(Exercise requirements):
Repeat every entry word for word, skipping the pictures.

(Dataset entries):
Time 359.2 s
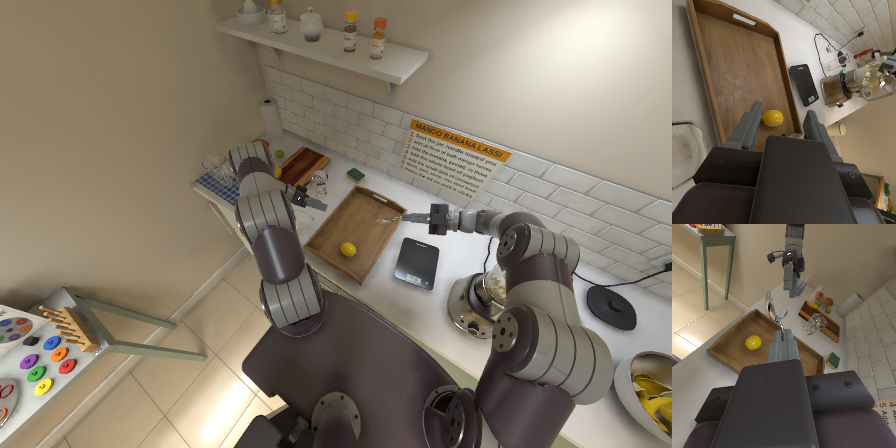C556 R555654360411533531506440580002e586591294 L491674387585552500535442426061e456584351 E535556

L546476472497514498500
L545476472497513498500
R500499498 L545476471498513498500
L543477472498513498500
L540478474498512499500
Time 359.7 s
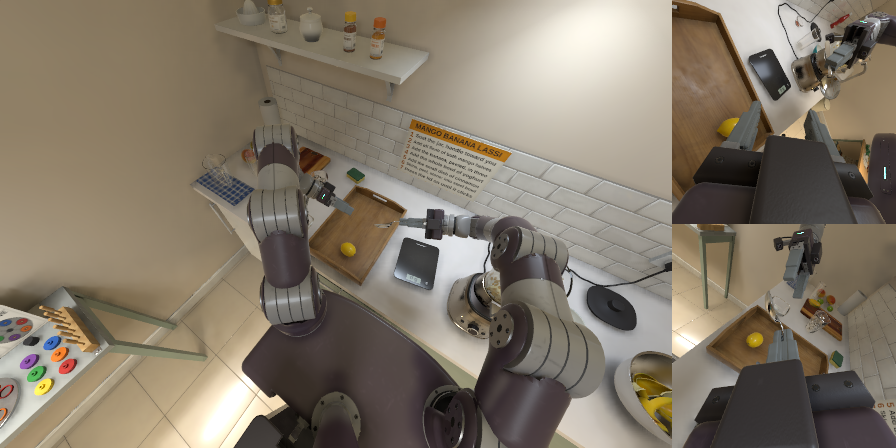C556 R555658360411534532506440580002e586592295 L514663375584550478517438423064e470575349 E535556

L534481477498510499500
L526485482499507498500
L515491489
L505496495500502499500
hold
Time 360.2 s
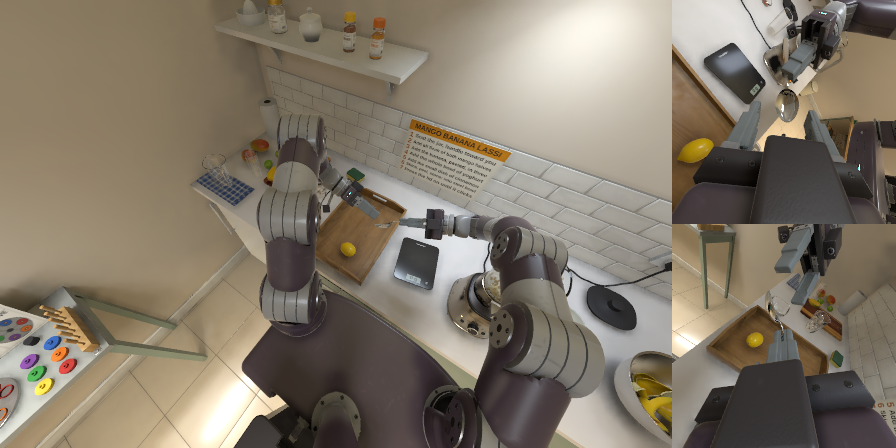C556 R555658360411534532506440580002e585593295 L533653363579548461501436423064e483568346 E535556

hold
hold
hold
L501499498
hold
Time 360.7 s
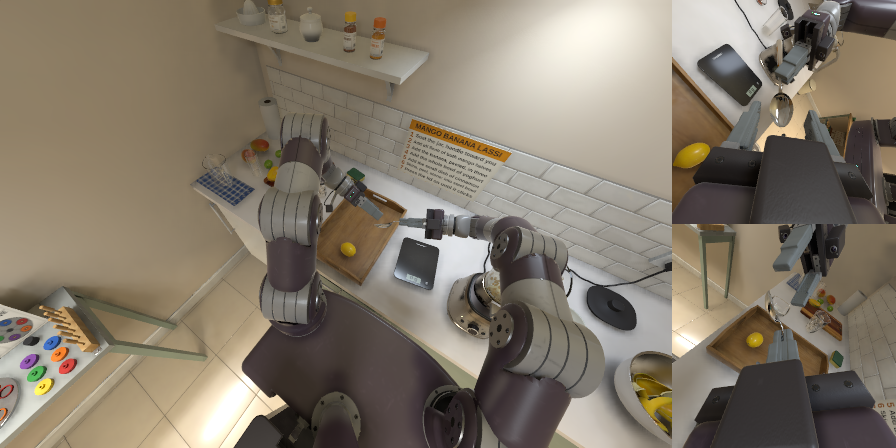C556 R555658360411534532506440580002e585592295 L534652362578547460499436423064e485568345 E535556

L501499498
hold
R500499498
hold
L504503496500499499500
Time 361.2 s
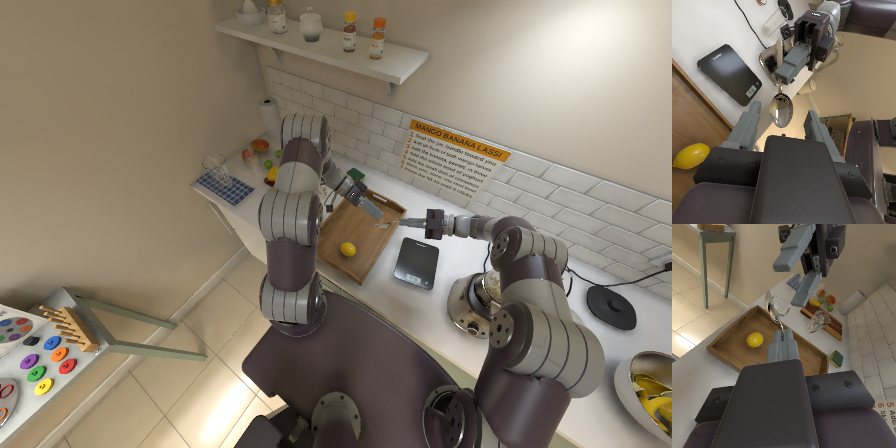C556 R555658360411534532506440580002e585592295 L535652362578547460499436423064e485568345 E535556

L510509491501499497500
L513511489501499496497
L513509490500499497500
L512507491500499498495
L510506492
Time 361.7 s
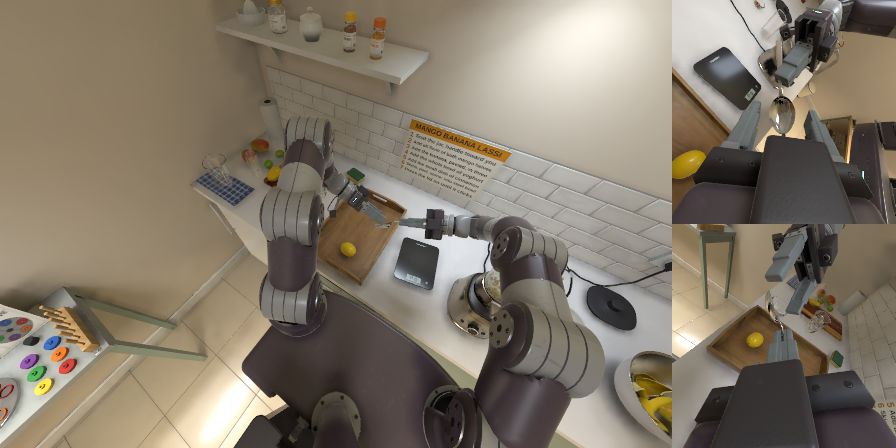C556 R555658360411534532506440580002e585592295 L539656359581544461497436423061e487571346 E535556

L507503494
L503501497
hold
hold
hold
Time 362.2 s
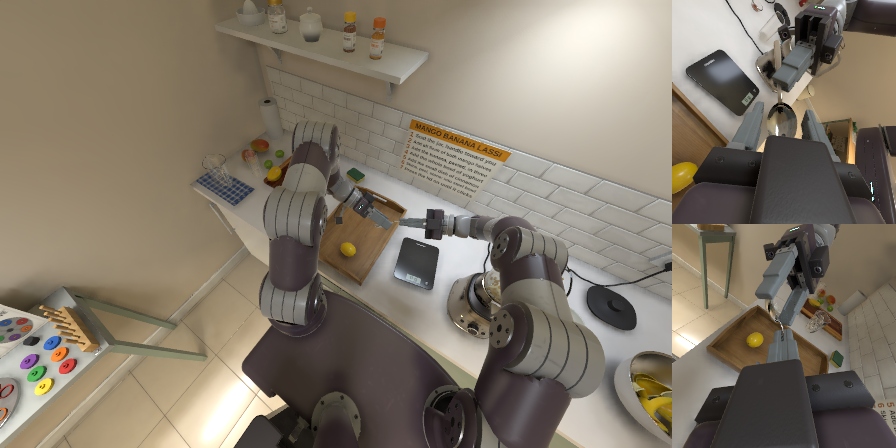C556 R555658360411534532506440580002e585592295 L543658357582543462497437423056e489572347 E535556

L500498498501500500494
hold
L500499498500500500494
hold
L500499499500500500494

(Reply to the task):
Time 359.2 s
C556 R555654360411533531506440580002e586591294 L491674387585552500535442426061e456584351 E535556

L546476472497514498500
L545476472497513498500
R500499498 L545476471498513498500
L543477472498513498500
L540478474498512499500
Time 359.7 s
C556 R555658360411534532506440580002e586592295 L514663375584550478517438423064e470575349 E535556

L534481477498510499500
L526485482499507498500
L515491489
L505496495500502499500
hold
Time 360.2 s
C556 R555658360411534532506440580002e585593295 L533653363579548461501436423064e483568346 E535556

hold
hold
hold
L501499498
hold
Time 360.7 s
C556 R555658360411534532506440580002e585592295 L534652362578547460499436423064e485568345 E535556

L501499498
hold
R500499498
hold
L504503496500499499500
Time 361.2 s
C556 R555658360411534532506440580002e585592295 L535652362578547460499436423064e485568345 E535556

L510509491501499497500
L513511489501499496497
L513509490500499497500
L512507491500499498495
L510506492
Time 361.7 s
C556 R555658360411534532506440580002e585592295 L539656359581544461497436423061e487571346 E535556

L507503494
L503501497
hold
hold
hold
Time 362.2 s
C556 R555658360411534532506440580002e585592295 L543658357582543462497437423056e489572347 E535556

L500498498501500500494
hold
L500499498500500500494
hold
L500499499500500500494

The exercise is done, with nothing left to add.